The debate over assisted suicide is heating across the globe. As Britain prepares to expand the practice, Ducluzeau warned against it until "the health service is fixed—otherwise, it is a very dangerous step to take. We deserve decent and timely care rather than offers of faster death.” It's an especially somber warning when one considers that many cancer patients like herself are the ones accounting for the dramatic rise in assisted suicide.
“We do not have a good standard of care [in Canada], especially for cancer—and that is why it is so dangerous to have MAID, especially when it can be used to take a bit of pressure off physicians and the government.”
Canadian bioethics professor Jaro Kotalik warned lawmakers that assisted suicide seems increasingly to be “a way to compensate for lack of resources and reduce healthcare costs." Similarly, Christopher Lyon, a social scientist at the University of York, witnessed his own father’s assisted death in 2021 and was left devastated by the experience, particularly because it's unclear that his father actually met the criteria of having a "reasonably foreseeable” death.
"It was absolutely horrific,” he told Kathleen Stock at UnHerd. “Britain would be wrong to go down this path. You see some people making the same arguments as in Canada about personal autonomy, control, and the right to make decisions to end your life. It is perhaps a choice for people in very rare cases with extreme and unmanageable suffering at the very end of life, which is not what we see in Canada. But there is no doubt the evidence points towards a slippery slope with widening access—although it is really more of a cliff face. Ultimately, I doubt any assisted death system can be made safe.”
“It is horribly hard to see your father in distress being killed by a doctor with no attempt to help," he added. "It is almost indescribable. It came across as so cruel—but also so avoidable.”

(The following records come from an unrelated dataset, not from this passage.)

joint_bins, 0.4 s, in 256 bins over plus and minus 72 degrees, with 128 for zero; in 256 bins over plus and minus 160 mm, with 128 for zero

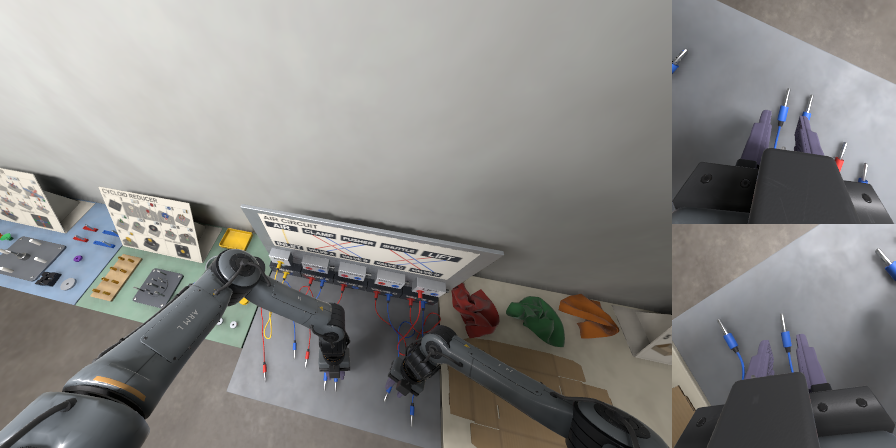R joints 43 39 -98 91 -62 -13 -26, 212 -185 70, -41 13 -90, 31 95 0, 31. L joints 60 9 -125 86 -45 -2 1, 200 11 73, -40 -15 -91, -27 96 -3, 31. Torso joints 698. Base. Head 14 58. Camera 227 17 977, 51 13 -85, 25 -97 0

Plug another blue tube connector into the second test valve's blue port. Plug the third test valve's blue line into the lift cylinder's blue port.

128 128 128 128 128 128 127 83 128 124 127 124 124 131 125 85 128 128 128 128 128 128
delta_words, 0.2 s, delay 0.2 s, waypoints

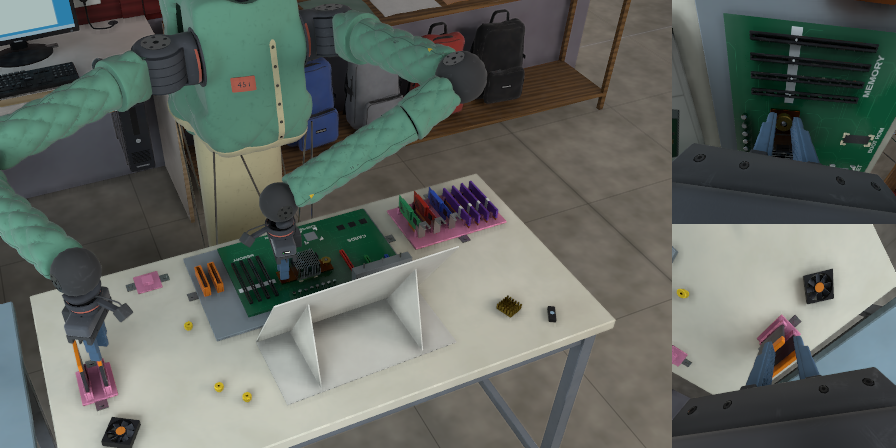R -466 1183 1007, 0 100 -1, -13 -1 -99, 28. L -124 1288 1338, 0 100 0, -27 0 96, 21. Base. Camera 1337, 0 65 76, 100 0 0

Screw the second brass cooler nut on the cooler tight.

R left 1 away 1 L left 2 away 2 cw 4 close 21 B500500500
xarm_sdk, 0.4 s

Currently, physician-assisted death for terminally ill patients is legal in 10 states and Washington, D.C., while many more states are considering legislation to allow it. Supporters claim it allows patients to end their suffering. Part of its growing popularity is likely due to the deceptive language, as noted by Kathleen Stock. She pointed out the implication that you are being “assisted” in achieving something, rather than killed by a doctor or killing yourself.
Likewise, the toxic sedative given to “the patient” was merely a “drink,” and its administration a procedure to help the patient “fall asleep.” In a similar vein, Scottish politicians are pushing for the resulting deaths to be recorded as “natural” rather than "suicide," with the hopes that this will reduce the “stigma” around assisted suicide.

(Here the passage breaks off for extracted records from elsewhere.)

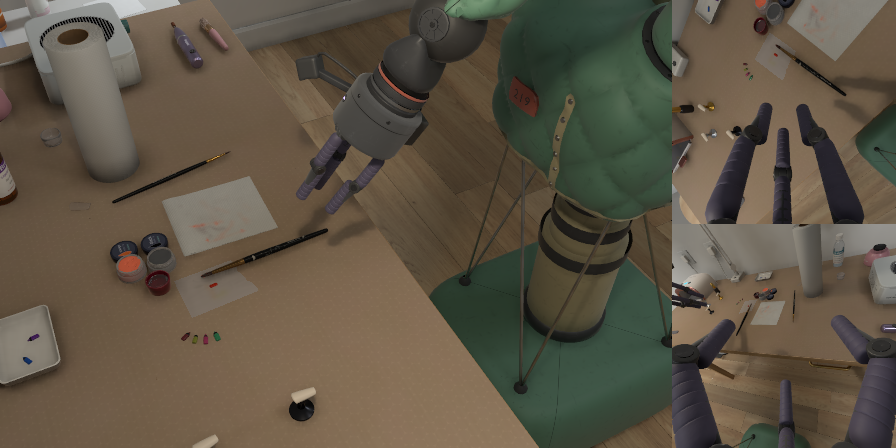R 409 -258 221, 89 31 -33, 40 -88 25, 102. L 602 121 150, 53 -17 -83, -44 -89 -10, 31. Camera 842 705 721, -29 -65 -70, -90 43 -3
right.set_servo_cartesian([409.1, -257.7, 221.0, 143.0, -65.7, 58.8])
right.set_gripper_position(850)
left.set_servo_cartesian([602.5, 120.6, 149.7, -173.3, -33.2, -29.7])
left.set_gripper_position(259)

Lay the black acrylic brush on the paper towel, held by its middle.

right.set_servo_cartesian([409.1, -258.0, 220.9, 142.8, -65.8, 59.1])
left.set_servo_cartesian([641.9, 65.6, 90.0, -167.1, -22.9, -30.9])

"In other words, moral qualms will be framed as bigotry," Stock added.
Opponents of assisted suicide argue that it's a clear violation of the Hippocratic Oath and that it places a dangerous amount of trust in the future judgments of unidentified authority figures. Many assisted suicide advocates are convinced there are enough safeguards to avoid people being killed for the wrong reasons, but the already-rapid erosions of restrictions suggest otherwise. In the Netherlands, for example, assisted suicide is permitted based on “hopeless and unbearable suffering” rather than fatal illness. It's not hard to imagine how such broad criteria will lead to many tragedies.
Still, public polling indicates growing support for doctor-assisted suicide, with recent Gallup numbers suggesting that Americans have “consistently favored” the practice for nearly three decades.